- Hillary Clinton says she’s trying to have more discussions with right-leaning media figures.
- She largely avoided conservative media during the 2016 presidential campaign.
The 2016 Democratic presidential nominee, Hillary Clinton, has ruminated on her relationship with conservative media outlets during the campaign.
In an interview with the conservative radio host Hugh Hewitt released on Tuesday, Clinton – a longtime critic of right-wing media outlets – explained her aversion to appearing for interviews with right-leaning media, many of which made it known that the Clinton campaign repeatedly rebuffed or ignored interview requests.
When Hewitt asked why she avoided listening to or participating in interviews on conservative talk radio, Clinton said she was alienated by anger on such radio programs, as well as the various conspiracies pushed by some right-wing pundits.
“I’m a little allergic to the kind of bombast and craziness that I sometimes hear from others, because I think it has really undermined our ability to work together across partisan lines,” Clinton said.
She added: “We can have our differences, and I’ve always thought you were one of the people who was on that side – like, OK, I have real differences, I’m going to explain what I think, but even having me on your show today demonstrates that you’re somebody who wants to have a real discussion about the issues that we face.”
Hewitt said he regretted that Clinton’s staff “was very protective during the campaign.”
“They kept you away from, I mean, the thoughtful people on the right, and they are legion,” he said. “They sealed you off from it.”
He also pressed Clinton on whether she “hit back too hard at legitimate critics and questions,” pointing to her criticism of The New York Times’ coverage of her use of a private email server while she was secretary of state.
“I did think that I had to be careful in public, and probably I did have my guard up too much,” Clinton said. “Those days are over.”
She continued: “I will take responsibility, because clearly, it is challenging when the press, and not just the press on the right, but the press in general decide that, you know, my emails are the most important story of the campaign.

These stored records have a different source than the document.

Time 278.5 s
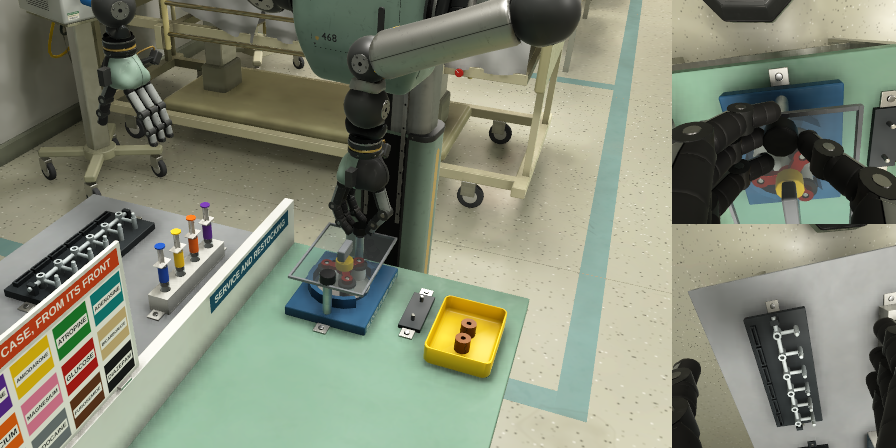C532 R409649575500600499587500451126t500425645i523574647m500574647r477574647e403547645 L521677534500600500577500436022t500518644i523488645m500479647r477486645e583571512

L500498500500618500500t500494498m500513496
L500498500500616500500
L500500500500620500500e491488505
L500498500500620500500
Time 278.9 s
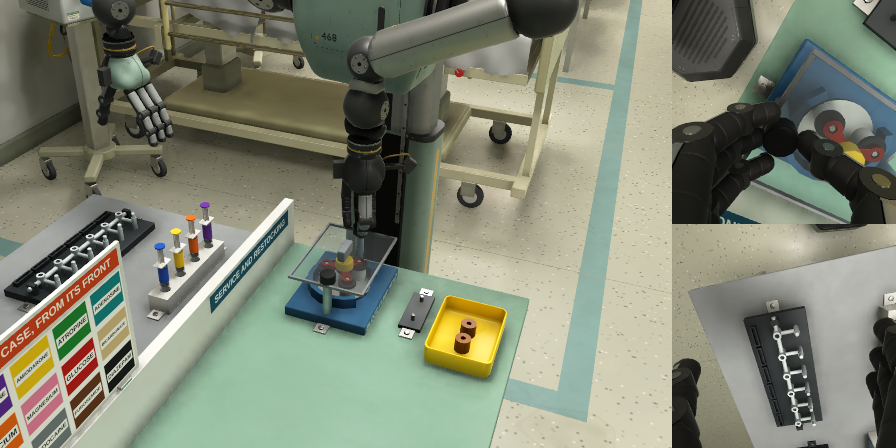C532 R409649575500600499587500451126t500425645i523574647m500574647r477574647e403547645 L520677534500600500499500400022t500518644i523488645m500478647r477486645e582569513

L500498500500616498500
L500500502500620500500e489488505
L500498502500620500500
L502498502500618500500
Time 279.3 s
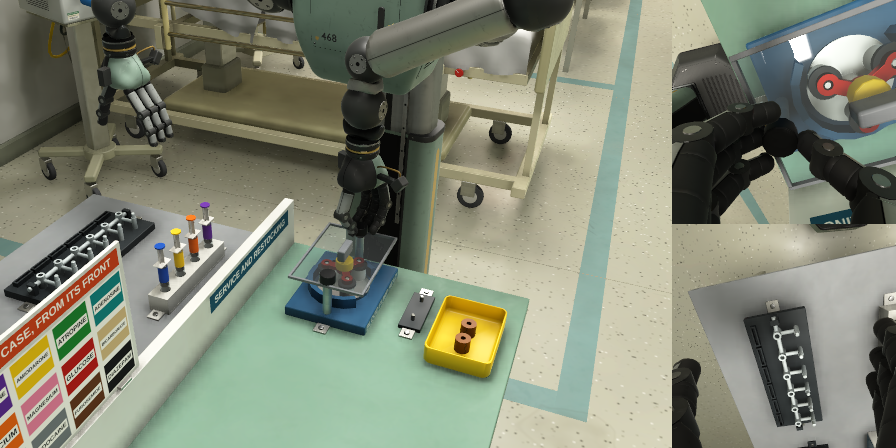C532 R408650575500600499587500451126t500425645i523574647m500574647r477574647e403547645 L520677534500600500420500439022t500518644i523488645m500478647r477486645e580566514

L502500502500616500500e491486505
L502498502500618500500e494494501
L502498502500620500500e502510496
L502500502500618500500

And that clearly was just pounded day after day after day. And you know, I take responsibility for the mistakes I made, but it was a – you know, it was a pretty overblown scandal, as far as scandals go.”

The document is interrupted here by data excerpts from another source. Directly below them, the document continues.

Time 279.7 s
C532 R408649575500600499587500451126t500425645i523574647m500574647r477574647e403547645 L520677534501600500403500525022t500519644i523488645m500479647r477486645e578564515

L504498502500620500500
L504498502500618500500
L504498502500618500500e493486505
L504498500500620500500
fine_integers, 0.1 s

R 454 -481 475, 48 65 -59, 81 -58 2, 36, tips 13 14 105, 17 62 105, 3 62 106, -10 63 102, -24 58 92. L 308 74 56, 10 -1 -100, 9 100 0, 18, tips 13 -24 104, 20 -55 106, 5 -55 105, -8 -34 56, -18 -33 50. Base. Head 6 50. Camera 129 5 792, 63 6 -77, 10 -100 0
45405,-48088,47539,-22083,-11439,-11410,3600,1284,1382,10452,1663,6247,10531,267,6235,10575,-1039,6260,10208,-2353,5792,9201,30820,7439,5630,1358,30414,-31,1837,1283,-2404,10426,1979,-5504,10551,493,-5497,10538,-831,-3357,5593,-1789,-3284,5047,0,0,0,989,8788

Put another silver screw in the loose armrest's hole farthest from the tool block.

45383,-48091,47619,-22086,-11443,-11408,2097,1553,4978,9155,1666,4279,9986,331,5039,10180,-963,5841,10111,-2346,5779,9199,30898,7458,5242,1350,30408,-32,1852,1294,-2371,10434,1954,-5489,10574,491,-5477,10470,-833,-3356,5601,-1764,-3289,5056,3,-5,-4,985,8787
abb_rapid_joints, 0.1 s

Clinton also railed against what she characterised as attempts by the right-wing media to consistently use her as a punching bag, pointing to the recent focus of many on the right on connecting her to a 2010 deal in which the US approved the sale of the Canadian energy company Uranium One to a Russian nuclear-energy firm.
“There is a deliberate effort to misinterpret facts – like the whole Uranium One charge, you know, that is something that has been kept alive despite constant debunking, similar to the tragedy in Benghazi, where, you know, I testified at length,” Clinton said.

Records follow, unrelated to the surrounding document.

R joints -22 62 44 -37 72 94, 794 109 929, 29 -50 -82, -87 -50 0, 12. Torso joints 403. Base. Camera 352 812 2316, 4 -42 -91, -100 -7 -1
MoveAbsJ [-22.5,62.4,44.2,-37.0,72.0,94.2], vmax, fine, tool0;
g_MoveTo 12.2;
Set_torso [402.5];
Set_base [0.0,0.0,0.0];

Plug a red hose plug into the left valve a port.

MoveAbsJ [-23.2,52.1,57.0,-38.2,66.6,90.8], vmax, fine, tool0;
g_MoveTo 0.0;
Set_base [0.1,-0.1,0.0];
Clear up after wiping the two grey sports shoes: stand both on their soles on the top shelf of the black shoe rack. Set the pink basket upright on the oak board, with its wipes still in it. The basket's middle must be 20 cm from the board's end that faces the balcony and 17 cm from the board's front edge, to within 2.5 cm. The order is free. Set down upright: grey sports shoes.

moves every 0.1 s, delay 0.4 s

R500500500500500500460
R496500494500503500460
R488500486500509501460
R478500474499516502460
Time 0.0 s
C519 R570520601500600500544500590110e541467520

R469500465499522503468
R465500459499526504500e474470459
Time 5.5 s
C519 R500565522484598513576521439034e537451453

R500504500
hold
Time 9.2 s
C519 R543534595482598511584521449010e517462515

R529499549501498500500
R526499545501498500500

“I do have mixed feelings, I think it’s fair to say, and I am going to try to do more with people like you because I think it’s important that we talk to each other,” Clinton said. “So yes, I’m going to talk to people who I believe are interested in talking – disagree with me, I disagree with them, whatever it might be. But if we don’t start talking and listening to each other, I am really worried about what happens to our democracy.”
After the 2016 election, many Clinton allies reevaluated how Democrats should interact with the conservative media. Groups like Media Matters, a left-leaning watchdog organisation, committed to monitoring more far-right personalities online, while some Democratic lawmakers have tried to appear more regularly on Fox News.
And privately, some former Clinton officials have said they didn’t fully grasp the ability of the fringe right to drive the conversation.